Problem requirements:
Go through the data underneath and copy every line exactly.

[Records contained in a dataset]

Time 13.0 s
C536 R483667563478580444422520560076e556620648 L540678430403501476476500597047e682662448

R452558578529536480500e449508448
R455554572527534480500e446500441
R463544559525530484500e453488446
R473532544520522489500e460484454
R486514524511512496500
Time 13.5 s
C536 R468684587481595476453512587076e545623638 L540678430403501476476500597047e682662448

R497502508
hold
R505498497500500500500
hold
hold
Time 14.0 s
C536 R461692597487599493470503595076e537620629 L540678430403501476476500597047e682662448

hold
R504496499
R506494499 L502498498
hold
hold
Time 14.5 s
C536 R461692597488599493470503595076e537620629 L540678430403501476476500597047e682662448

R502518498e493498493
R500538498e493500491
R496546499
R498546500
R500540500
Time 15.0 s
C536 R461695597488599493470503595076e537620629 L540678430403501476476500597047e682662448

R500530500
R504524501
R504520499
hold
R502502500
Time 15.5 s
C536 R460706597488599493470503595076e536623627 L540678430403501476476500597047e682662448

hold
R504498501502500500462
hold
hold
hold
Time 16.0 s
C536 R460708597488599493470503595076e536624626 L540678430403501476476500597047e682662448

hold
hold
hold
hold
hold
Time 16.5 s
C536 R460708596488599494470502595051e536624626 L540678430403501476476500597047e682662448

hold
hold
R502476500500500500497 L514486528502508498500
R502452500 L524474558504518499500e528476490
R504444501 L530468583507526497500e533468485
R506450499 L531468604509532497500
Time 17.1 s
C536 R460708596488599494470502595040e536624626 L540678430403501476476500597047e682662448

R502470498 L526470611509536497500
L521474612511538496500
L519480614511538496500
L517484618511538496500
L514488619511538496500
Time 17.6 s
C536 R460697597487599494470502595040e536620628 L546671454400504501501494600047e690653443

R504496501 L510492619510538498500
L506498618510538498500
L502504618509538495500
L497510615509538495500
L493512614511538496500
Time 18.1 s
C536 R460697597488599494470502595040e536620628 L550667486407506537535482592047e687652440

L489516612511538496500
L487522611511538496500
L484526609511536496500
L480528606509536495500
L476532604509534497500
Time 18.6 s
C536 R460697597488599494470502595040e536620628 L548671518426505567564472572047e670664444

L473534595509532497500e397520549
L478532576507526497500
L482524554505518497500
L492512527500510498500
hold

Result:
Time 13.0 s
C536 R483667563478580444422520560076e556620648 L540678430403501476476500597047e682662448

R452558578529536480500e449508448
R455554572527534480500e446500441
R463544559525530484500e453488446
R473532544520522489500e460484454
R486514524511512496500
Time 13.5 s
C536 R468684587481595476453512587076e545623638 L540678430403501476476500597047e682662448

R497502508
hold
R505498497500500500500
hold
hold
Time 14.0 s
C536 R461692597487599493470503595076e537620629 L540678430403501476476500597047e682662448

hold
R504496499
R506494499 L502498498
hold
hold
Time 14.5 s
C536 R461692597488599493470503595076e537620629 L540678430403501476476500597047e682662448

R502518498e493498493
R500538498e493500491
R496546499
R498546500
R500540500
Time 15.0 s
C536 R461695597488599493470503595076e537620629 L540678430403501476476500597047e682662448

R500530500
R504524501
R504520499
hold
R502502500
Time 15.5 s
C536 R460706597488599493470503595076e536623627 L540678430403501476476500597047e682662448

hold
R504498501502500500462
hold
hold
hold
Time 16.0 s
C536 R460708597488599493470503595076e536624626 L540678430403501476476500597047e682662448

hold
hold
hold
hold
hold
Time 16.5 s
C536 R460708596488599494470502595051e536624626 L540678430403501476476500597047e682662448

hold
hold
R502476500500500500497 L514486528502508498500
R502452500 L524474558504518499500e528476490
R504444501 L530468583507526497500e533468485
R506450499 L531468604509532497500
Time 17.1 s
C536 R460708596488599494470502595040e536624626 L540678430403501476476500597047e682662448

R502470498 L526470611509536497500
L521474612511538496500
L519480614511538496500
L517484618511538496500
L514488619511538496500
Time 17.6 s
C536 R460697597487599494470502595040e536620628 L546671454400504501501494600047e690653443

R504496501 L510492619510538498500
L506498618510538498500
L502504618509538495500
L497510615509538495500
L493512614511538496500
Time 18.1 s
C536 R460697597488599494470502595040e536620628 L550667486407506537535482592047e687652440

L489516612511538496500
L487522611511538496500
L484526609511536496500
L480528606509536495500
L476532604509534497500
Time 18.6 s
C536 R460697597488599494470502595040e536620628 L548671518426505567564472572047e670664444

L473534595509532497500e397520549
L478532576507526497500
L482524554505518497500
L492512527500510498500
hold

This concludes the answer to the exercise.